Dr. Hoorfar was the recipient of Villanova University’s Outstanding Faculty Research Scholar Award in 2007, and the recipient of Philadelphia section’s ‘IEEE chapter of the year award’ for his leadership in chairing the AP/MTT joint chapter in 1995. His students have won top prizes in student best paper competitions at several IEEE and other international symposia, He was the general chair of the 12th and 13th Benjamin Franklin Symposia in Microwave and Antenna Technology held in 1994 and 1995, and co-organizer of the 22nd Antenna Measurement Technique Association (AMTA) Symposium in 2000, and on the organizing committee of 2003 and 2018 IEEE International Microwave Symposia held in Philadelphia. He has served on the review board of various IEEE and other technical publications on antennas, microwaves, and remote sensing in the last thirty years. He has also been on the technical program committees of numerous international symposia and conferences, including IEEE AP-S, IEEE MTT, IEEE Aerospace, IEEE Radio and Wireless, IEEE Radar Conference, International Union of Radio Science (URSI), and Progress in Electromagnetic Research symposia. He spent his sabbatical leave in 2002 and 2009 at NASA’s Jet Propulsion Laboratory (JPL) in Pasadena, California, where he contributed to the development of a general optimization code for design of feed horns for NASA’s deep space communication network.

Abstract

The concept of space–filling curves has been a subject of study in the mathematics literature since the late part of the 19th century. These curves are, in general, continuous mappings from a normalized one- dimensional interval [0,1] to a normalized two-dimensional region, [0,1]×[0,1] , and for each case the curve passes through every point in the 2-D region in the limit of infinite iteration order. The most widely used of these curves is ones proposed by G. Peano and David Hilbert in 1890 and 1891, respectively. From the electromagnetics, scattering, and antenna viewpoints the space-filling curves are very attractive since they offer a resonant structure that could have a very small footprint as one increases the step-order in iterative filling of a 2-D region. Space-filling curves, however, are a subset of much larger class of curves in Graph theory, called Grid-Graph Hamiltonian Paths (GG-HP) and Cycles (GG-HC).
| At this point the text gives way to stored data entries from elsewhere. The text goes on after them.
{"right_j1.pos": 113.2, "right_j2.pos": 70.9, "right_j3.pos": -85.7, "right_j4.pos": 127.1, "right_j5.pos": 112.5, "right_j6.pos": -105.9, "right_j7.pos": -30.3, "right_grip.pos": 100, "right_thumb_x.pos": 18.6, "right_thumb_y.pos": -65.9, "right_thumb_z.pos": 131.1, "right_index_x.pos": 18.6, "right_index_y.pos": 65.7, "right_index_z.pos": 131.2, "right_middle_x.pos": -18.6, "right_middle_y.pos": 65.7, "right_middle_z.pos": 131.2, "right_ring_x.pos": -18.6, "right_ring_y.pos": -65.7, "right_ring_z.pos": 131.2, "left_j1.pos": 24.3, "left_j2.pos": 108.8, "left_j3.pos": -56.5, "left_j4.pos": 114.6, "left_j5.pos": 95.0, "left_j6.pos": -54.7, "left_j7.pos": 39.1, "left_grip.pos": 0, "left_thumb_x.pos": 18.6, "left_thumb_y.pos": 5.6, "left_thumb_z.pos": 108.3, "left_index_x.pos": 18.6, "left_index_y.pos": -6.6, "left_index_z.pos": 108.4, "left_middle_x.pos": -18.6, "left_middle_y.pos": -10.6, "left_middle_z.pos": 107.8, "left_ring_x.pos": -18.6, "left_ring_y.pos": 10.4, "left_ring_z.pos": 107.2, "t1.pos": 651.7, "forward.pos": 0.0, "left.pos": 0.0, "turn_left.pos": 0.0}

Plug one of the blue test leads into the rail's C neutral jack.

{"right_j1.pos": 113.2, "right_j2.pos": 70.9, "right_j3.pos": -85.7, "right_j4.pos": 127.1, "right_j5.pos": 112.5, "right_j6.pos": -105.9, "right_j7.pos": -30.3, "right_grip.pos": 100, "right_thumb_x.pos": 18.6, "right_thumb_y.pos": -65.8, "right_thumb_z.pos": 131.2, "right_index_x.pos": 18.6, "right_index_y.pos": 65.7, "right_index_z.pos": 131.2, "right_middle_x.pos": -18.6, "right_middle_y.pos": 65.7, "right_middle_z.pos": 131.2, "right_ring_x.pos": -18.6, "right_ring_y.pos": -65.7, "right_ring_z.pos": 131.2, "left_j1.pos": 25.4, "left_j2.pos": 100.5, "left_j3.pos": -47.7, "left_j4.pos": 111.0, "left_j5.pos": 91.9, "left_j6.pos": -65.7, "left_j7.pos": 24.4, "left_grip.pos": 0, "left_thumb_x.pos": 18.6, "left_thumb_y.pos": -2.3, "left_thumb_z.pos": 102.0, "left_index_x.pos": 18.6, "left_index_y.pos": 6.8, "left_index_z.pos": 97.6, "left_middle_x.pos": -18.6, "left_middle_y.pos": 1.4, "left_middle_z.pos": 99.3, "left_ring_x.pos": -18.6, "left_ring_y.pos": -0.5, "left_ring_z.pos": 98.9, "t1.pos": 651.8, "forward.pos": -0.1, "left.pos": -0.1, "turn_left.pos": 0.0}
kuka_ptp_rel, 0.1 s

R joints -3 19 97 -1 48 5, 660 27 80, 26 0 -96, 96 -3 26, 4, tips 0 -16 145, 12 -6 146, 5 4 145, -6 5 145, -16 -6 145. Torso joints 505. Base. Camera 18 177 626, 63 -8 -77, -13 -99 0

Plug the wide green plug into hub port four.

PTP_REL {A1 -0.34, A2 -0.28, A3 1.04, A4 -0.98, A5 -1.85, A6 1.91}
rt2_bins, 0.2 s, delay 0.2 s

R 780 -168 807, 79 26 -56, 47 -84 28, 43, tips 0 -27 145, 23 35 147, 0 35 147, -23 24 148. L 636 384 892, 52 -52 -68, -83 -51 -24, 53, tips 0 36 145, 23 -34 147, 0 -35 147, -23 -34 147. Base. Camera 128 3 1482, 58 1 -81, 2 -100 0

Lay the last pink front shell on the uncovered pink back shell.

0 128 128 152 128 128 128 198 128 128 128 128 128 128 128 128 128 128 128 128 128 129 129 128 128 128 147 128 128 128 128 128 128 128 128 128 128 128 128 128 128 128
In this lecture, the fundamental electrodynamics of Space-filling curves and Grid-Graph Hamiltonian Paths in terms of their scattering properties, polarizability, and multiband/wideband functionality, and their roles in development of low-profile, electrically small and reconfigurable antennas, metamaterials, and metasurfaces for antenna beam-shaping will be given. In particular, we describe use of the space-filling curve and Hamiltonian Path fractal elements in development of wideband but miniaturized top loaded monopoles, ultra-passive RFID tags, polarization insensitive high-impedance surfaces, electrically-thin microwave absorbers, SNG and DNG metamaterials, and metasurfaces with non-uniformly spaced inclusions for beam shaping of printed antennas. We will discuss salient features of these novel structures and will describe physical insights into the theoretical and measured results.

Reminder for all in-person attendees

Please only attend the event if you are feeling well; anyone feeling sick must stay home.